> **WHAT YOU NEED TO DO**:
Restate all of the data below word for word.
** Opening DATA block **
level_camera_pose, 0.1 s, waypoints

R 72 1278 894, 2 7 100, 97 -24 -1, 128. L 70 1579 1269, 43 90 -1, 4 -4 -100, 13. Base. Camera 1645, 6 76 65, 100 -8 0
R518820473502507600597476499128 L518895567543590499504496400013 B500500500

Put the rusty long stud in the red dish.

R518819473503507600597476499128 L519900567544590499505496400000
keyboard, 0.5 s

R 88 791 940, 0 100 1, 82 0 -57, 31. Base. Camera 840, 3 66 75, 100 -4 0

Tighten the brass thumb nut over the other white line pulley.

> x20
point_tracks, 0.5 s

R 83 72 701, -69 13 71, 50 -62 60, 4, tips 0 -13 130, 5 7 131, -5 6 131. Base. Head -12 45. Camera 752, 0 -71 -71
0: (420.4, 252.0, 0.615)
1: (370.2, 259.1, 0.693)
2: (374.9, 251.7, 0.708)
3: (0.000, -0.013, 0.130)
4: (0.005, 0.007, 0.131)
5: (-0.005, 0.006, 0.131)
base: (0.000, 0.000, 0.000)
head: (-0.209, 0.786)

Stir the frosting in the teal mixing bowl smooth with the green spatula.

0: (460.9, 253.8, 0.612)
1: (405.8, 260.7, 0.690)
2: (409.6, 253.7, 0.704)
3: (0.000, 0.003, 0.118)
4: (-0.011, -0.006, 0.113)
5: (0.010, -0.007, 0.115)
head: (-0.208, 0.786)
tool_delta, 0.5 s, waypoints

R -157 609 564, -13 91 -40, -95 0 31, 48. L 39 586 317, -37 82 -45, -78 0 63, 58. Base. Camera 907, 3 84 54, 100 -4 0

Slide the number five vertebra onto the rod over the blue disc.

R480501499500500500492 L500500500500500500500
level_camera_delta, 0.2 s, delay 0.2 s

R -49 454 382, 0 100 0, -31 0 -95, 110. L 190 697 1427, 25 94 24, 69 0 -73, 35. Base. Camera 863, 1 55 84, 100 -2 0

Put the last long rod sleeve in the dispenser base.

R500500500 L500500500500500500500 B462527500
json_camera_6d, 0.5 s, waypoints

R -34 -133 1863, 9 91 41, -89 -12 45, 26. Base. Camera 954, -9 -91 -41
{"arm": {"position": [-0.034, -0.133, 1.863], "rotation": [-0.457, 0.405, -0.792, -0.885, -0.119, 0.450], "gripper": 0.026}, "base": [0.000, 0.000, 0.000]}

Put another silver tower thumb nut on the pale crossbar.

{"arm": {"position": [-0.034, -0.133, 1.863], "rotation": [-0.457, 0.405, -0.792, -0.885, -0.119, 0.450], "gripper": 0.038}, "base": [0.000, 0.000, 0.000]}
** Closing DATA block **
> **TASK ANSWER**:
level_camera_pose, 0.1 s, waypoints

R 72 1278 894, 2 7 100, 97 -24 -1, 128. L 70 1579 1269, 43 90 -1, 4 -4 -100, 13. Base. Camera 1645, 6 76 65, 100 -8 0
R518820473502507600597476499128 L518895567543590499504496400013 B500500500

Put the rusty long stud in the red dish.

R518819473503507600597476499128 L519900567544590499505496400000
keyboard, 0.5 s

R 88 791 940, 0 100 1, 82 0 -57, 31. Base. Camera 840, 3 66 75, 100 -4 0

Tighten the brass thumb nut over the other white line pulley.

> x20
point_tracks, 0.5 s

R 83 72 701, -69 13 71, 50 -62 60, 4, tips 0 -13 130, 5 7 131, -5 6 131. Base. Head -12 45. Camera 752, 0 -71 -71
0: (420.4, 252.0, 0.615)
1: (370.2, 259.1, 0.693)
2: (374.9, 251.7, 0.708)
3: (0.000, -0.013, 0.130)
4: (0.005, 0.007, 0.131)
5: (-0.005, 0.006, 0.131)
base: (0.000, 0.000, 0.000)
head: (-0.209, 0.786)

Stir the frosting in the teal mixing bowl smooth with the green spatula.

0: (460.9, 253.8, 0.612)
1: (405.8, 260.7, 0.690)
2: (409.6, 253.7, 0.704)
3: (0.000, 0.003, 0.118)
4: (-0.011, -0.006, 0.113)
5: (0.010, -0.007, 0.115)
head: (-0.208, 0.786)
tool_delta, 0.5 s, waypoints

R -157 609 564, -13 91 -40, -95 0 31, 48. L 39 586 317, -37 82 -45, -78 0 63, 58. Base. Camera 907, 3 84 54, 100 -4 0

Slide the number five vertebra onto the rod over the blue disc.

R480501499500500500492 L500500500500500500500
level_camera_delta, 0.2 s, delay 0.2 s

R -49 454 382, 0 100 0, -31 0 -95, 110. L 190 697 1427, 25 94 24, 69 0 -73, 35. Base. Camera 863, 1 55 84, 100 -2 0

Put the last long rod sleeve in the dispenser base.

R500500500 L500500500500500500500 B462527500
json_camera_6d, 0.5 s, waypoints

R -34 -133 1863, 9 91 41, -89 -12 45, 26. Base. Camera 954, -9 -91 -41
{"arm": {"position": [-0.034, -0.133, 1.863], "rotation": [-0.457, 0.405, -0.792, -0.885, -0.119, 0.450], "gripper": 0.026}, "base": [0.000, 0.000, 0.000]}

Put another silver tower thumb nut on the pale crossbar.

{"arm": {"position": [-0.034, -0.133, 1.863], "rotation": [-0.457, 0.405, -0.792, -0.885, -0.119, 0.450], "gripper": 0.038}, "base": [0.000, 0.000, 0.000]}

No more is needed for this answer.